APO is Australia and New Zealand’s largest open access repository of policy and research published by organisations such as governments, universities, research institutes, and community organisations. The accessibility and currency of this material makes it an ideal source of research and information to support evidence-based policymaking. This talk focuses on how the Analysis & Policy Observatory (APO) can support academics to create impact – now and into the future – by connecting them with policymakers, practitioners, and a public audience, and to measure this engagement for a better understanding of the impact they create.


Williams, Marni (U Sydney, Australian National U), “Digital Publishing as a Generative Practice? Introducing a New Nodal Infrastructure for Creative Research Communication”

This presentation will preview four collaborative digital publication projects currently underway at Power Publications. Each project considers the type of relations that form within a multidisciplinary and cross-cultural research project and brings them to the fore in its presentation: from the mapped knowledge and spatial disruptions that arose from within a site-specific research project across Southeast Asia to the collaborative and networked nature of an art history developed within and alongside an international women’s art collective. These projects not only signal my small academic imprint’s impending expansion beyond traditional linear publishing practices and formats, they have also each contributed to a larger goal: to develop an open-source, interoperable research communication infrastructure that combines the visualisation tools of the digital humanities with the media-rich content and immersive interfaces of digital storytelling.

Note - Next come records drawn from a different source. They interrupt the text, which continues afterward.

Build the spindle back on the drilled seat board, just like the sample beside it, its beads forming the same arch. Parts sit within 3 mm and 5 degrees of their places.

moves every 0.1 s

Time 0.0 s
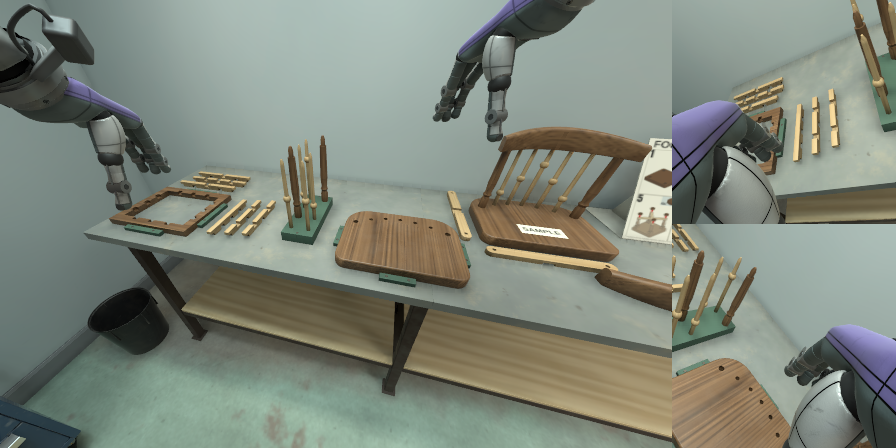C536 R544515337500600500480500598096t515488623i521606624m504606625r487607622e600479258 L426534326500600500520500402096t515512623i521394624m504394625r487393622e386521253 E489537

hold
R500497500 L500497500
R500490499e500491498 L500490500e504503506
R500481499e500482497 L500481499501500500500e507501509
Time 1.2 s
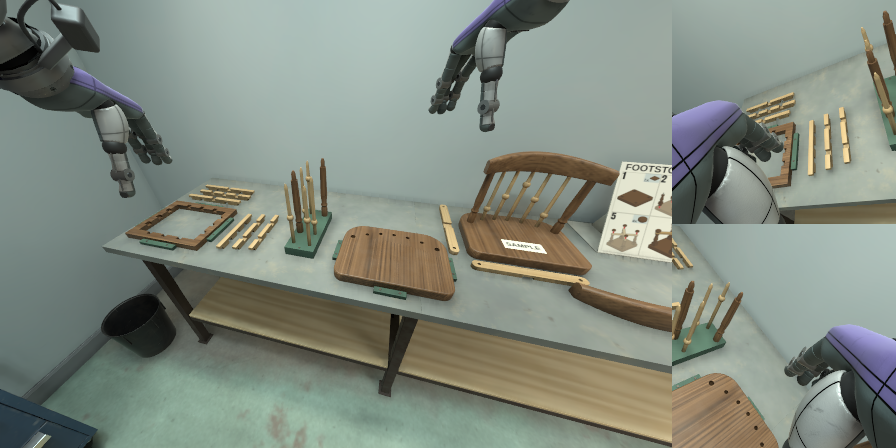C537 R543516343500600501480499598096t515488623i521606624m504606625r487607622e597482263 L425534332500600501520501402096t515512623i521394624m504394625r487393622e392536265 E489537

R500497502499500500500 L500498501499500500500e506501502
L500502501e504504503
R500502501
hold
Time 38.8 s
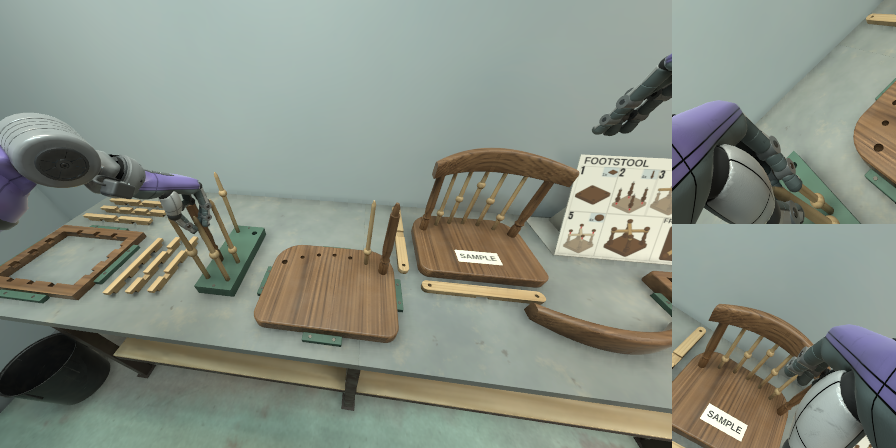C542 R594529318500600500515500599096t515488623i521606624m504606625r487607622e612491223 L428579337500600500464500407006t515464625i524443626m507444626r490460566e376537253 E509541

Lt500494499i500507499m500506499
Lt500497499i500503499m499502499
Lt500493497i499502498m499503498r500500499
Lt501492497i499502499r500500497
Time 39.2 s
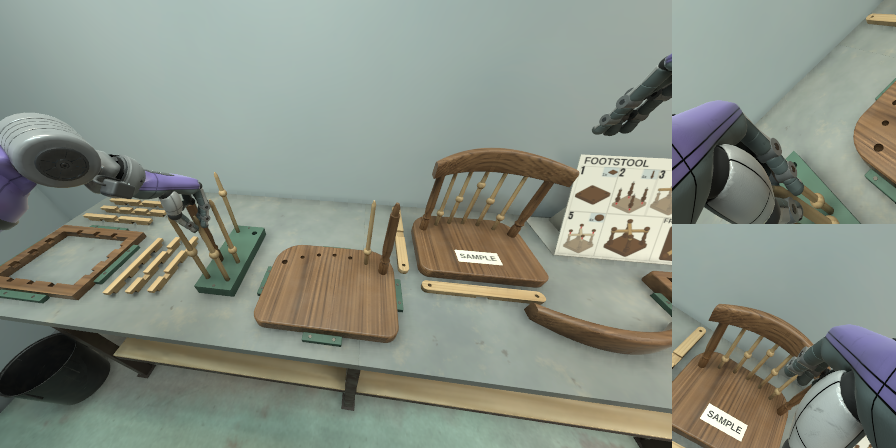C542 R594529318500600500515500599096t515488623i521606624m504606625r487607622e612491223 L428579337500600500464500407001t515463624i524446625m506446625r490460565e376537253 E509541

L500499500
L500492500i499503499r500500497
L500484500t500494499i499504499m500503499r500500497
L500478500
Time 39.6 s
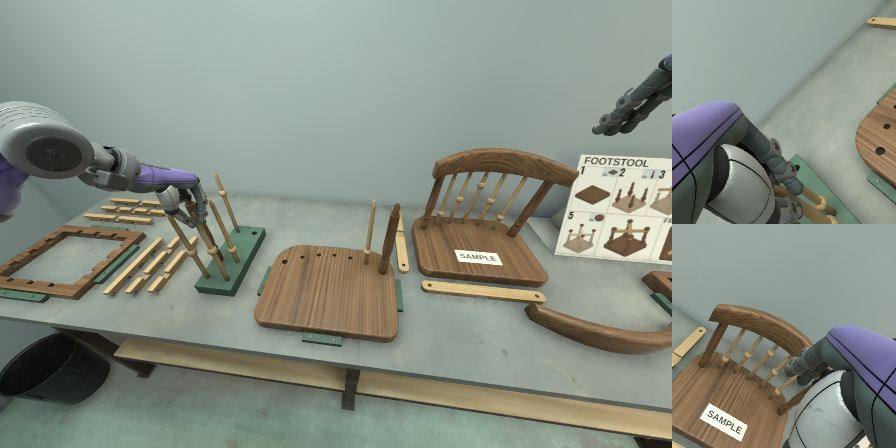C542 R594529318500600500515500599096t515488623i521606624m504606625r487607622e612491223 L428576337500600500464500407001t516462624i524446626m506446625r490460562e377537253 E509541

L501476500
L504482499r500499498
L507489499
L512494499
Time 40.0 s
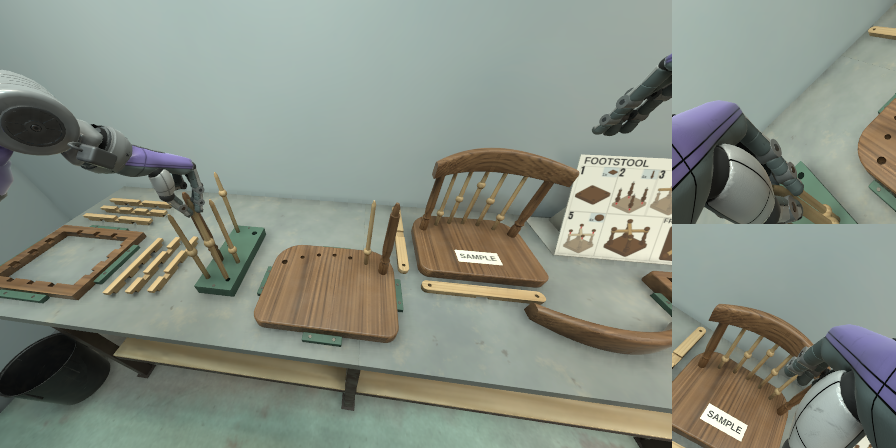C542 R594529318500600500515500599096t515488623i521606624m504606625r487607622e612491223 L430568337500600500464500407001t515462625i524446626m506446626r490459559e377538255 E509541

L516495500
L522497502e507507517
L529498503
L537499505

The infrastructure takes a nodal approach, allowing scholars and publics to facet their own ways through and reorder content of all kinds—documents and media, data and sources, information and narratives—according to different languages, values, needs and perspectives. Each project therefore presents knowledge in flexible ways, testing the boundaries of the academic text. The projects have provided the testing ground for my PhD research at ANU, through which I have been developing a generative model for research communication informed by creative practice. Seeking to provide an alternative to the academic- and text–centric structures that commonly drive scholarly interpretation, my hope is that a more generative, creative and iterative practice of research communication can lead to greater equity amongst and fluidity between systems of knowledge.

Works Cited

Agata Mrva-Montoya and Edward J. Luca, ‘Book Publishing in the Humanities and Social Sciences in Australia, Part One: Understanding Institutional Pressures and the Funding Context’, Journal of Scholarly Publishing 52, no. 2, (2021), pp. 67–87. Accessed 25 May 2021. https://doi.org/10.3138/jsp.52.2.01.
Mitchell Whitelaw, ‘Generous Interfaces for Digital Cultural Collections’, Digital Humanities Quarterly 9, no. 1, 2015.
Johanna Drucker, ‘Doing Art History Digitally/Doing Digital Art History’, Digital Art History Lab, Getty Research Institute, 5 March 2013. Accessed 5 June 2021. http://digitalarthistory.weebly.com/uploads/6/9/4/3/6943163/johannadrucker_remarks_gettydah-lab_2013.pdf.
Scott Brennen and Daniel Kreiss, ‘Digitalization’, The International Encyclopaedia of Communication Theory and Philosophy, Wiley, 2016, p. 1–11.
Alyssa Arbuckle, ‘Opportunities for Social Knowledge Creation in the Digital Humanities’, Doing (More) Digital Humanities, 2020, p. 75.